- Country: Colombia
- Region: Arauca Department
- Location: Llanos Basin
- Offshore/onshore: onshore
- Partners: Ecopetrol, Occidental Petroleum

Field history
- Discovery: 1983
- Start of production: 1986

Production
- Current production of oil: 73,000 barrels per day (~3.6×10^^{6} t/a)

= Caño Limón oilfield =

Oil field in Arauca Department, Colombia

The Caño Limón oilfield is an oil field crude oil in Arauca Department, Colombia. It is Colombia's second-largest oil field.

==History==
The Caño Limón oilfield was discovered in July 1983 by Occidental Petroleum. Oil extraction operations began in 1986.

==Geology==
The Llanos basin is located east of the Eastern Cordillera (Andes) in Colombia. The bulk of the oil is found in deltaic sands of Eocene Mirador and the Upper Cretaceous formation. The average API gravity of oil is 29.5°.

==Production==
The oil field is jointly owned by the state oil firm Ecopetrol, and Occidental Petroleum.
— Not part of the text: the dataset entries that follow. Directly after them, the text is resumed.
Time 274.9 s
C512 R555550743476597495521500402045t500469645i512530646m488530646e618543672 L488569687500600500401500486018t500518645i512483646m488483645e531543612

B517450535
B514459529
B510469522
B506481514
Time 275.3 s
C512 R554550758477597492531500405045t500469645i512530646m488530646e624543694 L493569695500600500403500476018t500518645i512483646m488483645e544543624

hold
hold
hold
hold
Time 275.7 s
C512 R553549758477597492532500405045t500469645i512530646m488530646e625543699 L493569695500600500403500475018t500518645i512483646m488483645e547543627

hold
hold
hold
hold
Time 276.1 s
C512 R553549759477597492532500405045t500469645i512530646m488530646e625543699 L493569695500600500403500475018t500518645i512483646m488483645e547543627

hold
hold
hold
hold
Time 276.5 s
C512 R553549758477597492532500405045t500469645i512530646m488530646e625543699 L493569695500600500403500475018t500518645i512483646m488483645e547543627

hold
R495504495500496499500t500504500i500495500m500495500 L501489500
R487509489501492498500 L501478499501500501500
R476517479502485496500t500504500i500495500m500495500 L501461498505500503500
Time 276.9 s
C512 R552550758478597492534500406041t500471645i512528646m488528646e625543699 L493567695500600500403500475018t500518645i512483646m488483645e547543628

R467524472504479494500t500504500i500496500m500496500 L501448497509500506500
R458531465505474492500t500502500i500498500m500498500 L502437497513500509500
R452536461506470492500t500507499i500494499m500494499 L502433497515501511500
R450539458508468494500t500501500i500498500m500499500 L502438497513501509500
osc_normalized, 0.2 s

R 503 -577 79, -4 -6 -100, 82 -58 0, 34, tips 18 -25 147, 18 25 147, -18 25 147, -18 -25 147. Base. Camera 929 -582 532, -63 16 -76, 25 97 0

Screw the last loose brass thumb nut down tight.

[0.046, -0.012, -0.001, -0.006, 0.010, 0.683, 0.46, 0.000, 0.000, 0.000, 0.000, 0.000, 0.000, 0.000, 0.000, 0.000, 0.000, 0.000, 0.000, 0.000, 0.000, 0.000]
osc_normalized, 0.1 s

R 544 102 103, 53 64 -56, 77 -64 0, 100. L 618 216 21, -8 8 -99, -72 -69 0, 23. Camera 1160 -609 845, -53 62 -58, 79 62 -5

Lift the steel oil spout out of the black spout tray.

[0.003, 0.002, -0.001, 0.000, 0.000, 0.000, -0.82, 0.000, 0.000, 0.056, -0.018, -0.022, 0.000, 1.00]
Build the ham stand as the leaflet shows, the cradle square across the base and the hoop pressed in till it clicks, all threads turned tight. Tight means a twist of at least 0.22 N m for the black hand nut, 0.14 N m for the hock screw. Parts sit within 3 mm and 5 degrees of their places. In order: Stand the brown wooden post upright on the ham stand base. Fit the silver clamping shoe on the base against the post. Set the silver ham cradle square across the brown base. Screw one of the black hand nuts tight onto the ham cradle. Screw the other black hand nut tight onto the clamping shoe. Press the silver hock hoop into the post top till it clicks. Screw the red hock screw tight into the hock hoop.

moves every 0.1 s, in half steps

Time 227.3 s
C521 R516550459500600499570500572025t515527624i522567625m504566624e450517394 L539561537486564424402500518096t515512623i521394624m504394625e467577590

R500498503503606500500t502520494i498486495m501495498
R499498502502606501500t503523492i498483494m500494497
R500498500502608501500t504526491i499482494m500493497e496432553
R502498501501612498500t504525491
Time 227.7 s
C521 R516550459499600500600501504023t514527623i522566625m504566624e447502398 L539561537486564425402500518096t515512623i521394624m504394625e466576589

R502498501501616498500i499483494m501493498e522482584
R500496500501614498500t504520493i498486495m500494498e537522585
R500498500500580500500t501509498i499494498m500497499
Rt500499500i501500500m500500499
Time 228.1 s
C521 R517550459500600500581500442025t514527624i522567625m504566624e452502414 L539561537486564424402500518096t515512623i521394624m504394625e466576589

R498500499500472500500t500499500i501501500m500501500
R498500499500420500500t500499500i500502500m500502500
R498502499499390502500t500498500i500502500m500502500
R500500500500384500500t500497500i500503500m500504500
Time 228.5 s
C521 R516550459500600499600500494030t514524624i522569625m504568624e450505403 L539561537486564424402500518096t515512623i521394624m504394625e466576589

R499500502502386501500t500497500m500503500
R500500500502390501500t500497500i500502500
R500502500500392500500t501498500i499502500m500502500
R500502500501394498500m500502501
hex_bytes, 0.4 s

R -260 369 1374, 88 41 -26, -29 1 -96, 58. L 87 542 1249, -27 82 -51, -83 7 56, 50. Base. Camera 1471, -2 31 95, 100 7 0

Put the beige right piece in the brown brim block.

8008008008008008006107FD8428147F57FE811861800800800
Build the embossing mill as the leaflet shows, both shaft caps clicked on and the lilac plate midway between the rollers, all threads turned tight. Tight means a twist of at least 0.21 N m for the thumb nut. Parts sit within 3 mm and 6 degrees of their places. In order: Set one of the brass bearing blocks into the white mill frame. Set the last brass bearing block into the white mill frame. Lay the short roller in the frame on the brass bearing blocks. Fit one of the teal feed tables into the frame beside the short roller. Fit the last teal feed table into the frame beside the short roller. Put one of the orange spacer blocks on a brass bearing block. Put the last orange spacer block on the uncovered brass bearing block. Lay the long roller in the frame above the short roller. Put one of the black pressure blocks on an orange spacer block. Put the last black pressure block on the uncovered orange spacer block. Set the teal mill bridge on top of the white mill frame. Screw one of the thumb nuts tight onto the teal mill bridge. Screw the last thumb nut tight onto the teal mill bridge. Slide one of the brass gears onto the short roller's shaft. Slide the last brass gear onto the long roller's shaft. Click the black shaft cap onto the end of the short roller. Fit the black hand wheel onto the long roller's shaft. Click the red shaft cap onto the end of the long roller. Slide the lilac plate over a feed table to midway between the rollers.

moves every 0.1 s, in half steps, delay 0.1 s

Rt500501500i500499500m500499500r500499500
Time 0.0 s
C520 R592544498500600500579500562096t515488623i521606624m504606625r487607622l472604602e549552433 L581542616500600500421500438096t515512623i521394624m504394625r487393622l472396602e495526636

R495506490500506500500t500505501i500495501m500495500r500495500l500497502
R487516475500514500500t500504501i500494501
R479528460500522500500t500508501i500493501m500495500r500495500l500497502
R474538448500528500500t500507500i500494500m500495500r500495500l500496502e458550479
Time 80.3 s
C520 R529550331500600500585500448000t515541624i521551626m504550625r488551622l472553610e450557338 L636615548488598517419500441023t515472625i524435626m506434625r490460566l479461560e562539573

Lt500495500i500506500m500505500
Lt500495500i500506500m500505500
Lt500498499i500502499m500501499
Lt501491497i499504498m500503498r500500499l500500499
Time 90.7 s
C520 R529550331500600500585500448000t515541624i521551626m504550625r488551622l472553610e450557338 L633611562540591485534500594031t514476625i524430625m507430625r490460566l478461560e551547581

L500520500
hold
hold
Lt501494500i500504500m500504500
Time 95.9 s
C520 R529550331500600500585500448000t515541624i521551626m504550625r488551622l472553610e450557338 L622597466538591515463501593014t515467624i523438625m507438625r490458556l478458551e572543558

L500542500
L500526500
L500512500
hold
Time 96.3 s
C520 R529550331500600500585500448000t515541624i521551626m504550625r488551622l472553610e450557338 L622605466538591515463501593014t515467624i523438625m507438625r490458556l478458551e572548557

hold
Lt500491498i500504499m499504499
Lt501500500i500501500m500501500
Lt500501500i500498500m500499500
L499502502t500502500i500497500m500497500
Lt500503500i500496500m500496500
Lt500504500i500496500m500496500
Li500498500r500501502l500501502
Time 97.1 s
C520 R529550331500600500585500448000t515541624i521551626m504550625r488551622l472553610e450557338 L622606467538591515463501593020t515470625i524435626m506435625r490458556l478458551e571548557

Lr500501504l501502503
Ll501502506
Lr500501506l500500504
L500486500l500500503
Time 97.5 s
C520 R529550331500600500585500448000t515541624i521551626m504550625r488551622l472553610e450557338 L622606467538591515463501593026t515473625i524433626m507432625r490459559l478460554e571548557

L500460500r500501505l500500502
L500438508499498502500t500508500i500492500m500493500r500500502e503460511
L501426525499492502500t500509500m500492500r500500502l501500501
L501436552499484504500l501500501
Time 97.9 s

The produced crude oil is transported by the Caño Limón – Coveñas pipeline to Colombia's Caribbean coastline.

==Environmental issues==
The National Institute of Renewable Natural Resources and Environment repeatedly criticized the operation. In 1988, it found that the operators had taken inadequate steps to prevent environmental damage. Later in 1992, it conducted water sampling studies that found high concentrations of heavy metals and polycyclic aromatic hydrocarbons. It found that "because of the polluting effluents from Caño Limón, the receiving rivers and lakes are no longer fit for human consumption."